Uh, SP domain layer Norm—so layer Norm needs the full H, full H, so it’s good. Um, and I still have the full H when I enter the TP domain. Again, I’m going to need the full, uh, sequence, uh, batch and sequence. So here I’m going to do a reduce scatter for this, uh, feed forward. Okay, this should be an all gather. Sorry. So all gather. This is another typo. I’m going to do an all gather in order to restore my sequence batch and sequence, and I’m going to multiply it by the feed forward in order to shard the H.

This is a column linear, so it’s going to shard the H. Uh, I’m going to have B8, B, and S, and then I’m going to have another row linear. Here the row linear here is going to, uh, um, with the reduce scatter, is going to restore H, and the scatter here is going to shard along S, etc. And I think… And then there’s another all gather to restore S, etc. So we can see here that we need four communications—two all gathers and two reduced scatters—for each layer, which is why in the cheat sheet, we have like num layers times four.

And this is only for the forward, so the backward is the same thing. All gather becomes a reduce, and a reduce scatter becomes an all gather. We talked about it in the blog. Uh, feel free to check it out. And, uh, so this is DP and SP. For CP, which is the context parallel, I’m going to parallel the work done in the self-attention. So here I have a sharded tensor. So what is sharded exactly? It’s S—it should be S. So sequence is sharded along, uh, CP. Every GPU takes a different sequence.
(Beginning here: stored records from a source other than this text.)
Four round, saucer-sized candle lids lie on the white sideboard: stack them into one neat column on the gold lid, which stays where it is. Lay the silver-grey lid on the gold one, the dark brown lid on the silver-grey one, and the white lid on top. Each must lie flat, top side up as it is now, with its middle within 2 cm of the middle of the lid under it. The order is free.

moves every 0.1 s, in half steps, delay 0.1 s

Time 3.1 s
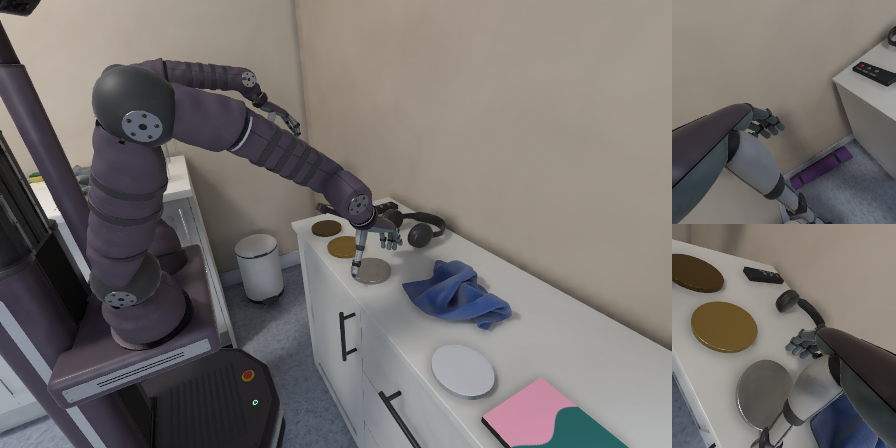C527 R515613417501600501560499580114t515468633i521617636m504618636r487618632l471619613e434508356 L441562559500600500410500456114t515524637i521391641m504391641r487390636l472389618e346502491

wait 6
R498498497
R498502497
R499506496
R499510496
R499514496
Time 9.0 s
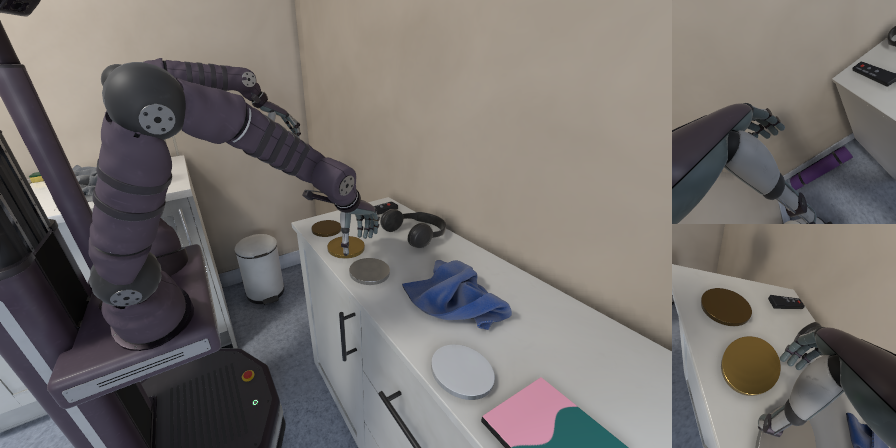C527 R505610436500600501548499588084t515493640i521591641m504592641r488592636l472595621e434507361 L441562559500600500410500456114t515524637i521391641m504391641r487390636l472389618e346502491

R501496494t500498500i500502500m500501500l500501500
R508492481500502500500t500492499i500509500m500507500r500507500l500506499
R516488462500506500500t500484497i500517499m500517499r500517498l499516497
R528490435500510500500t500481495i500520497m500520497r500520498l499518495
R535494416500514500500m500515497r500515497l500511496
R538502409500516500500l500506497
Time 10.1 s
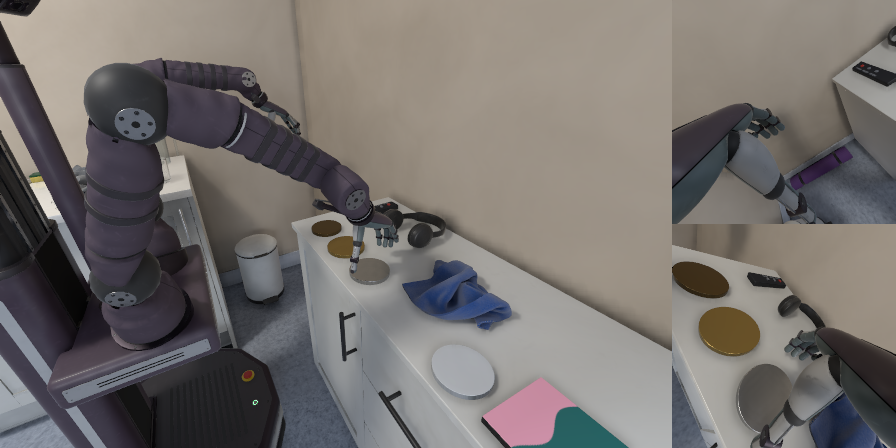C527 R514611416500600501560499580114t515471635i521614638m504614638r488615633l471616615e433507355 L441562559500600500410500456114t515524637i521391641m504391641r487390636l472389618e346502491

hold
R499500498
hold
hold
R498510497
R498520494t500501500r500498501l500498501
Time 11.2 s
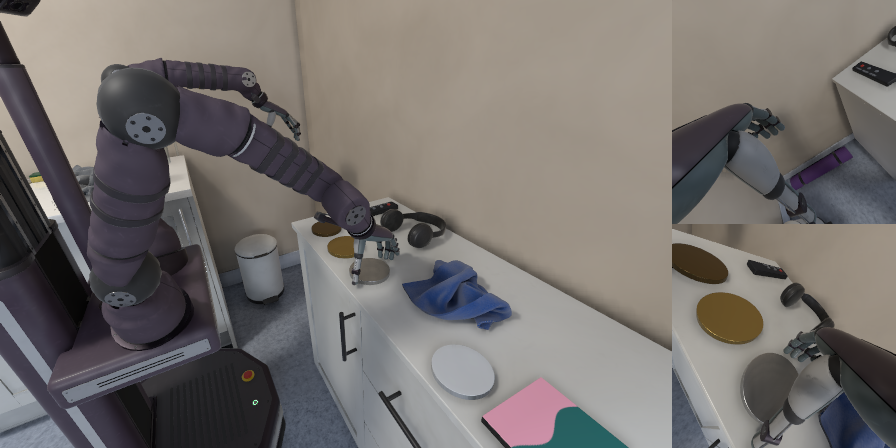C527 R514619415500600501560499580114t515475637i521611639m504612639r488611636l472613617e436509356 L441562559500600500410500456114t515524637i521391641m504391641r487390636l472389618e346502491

And the magic of CP is that even with sharded sequences, like even with different sequences and different GPUs, attention still works thanks to ring attention. Here I put all together, but I could have put the all-to-all—it depends on the implementation. But yeah, this is ring attention, and this is the only thing that changes. So context parallelism only works on this self-attention, and everything stays the same. This is another typo; this should be so S is always sharded.

Uh, cross CP and expert parallelism means the experts are sharded across, um, EP. Uh, so yeah, so self-attention is the same. And as I said, EP means I’m going to have different batches, uh, in different GPUs. Each GPU is going to have a different batch. Once I reach the router, uh, I can reroute my tokens, uh, to different GPUs. Each GPU has different experts. So we’re going to do the calculations here, and then I need to decode, and then I need to combine to get back, etc.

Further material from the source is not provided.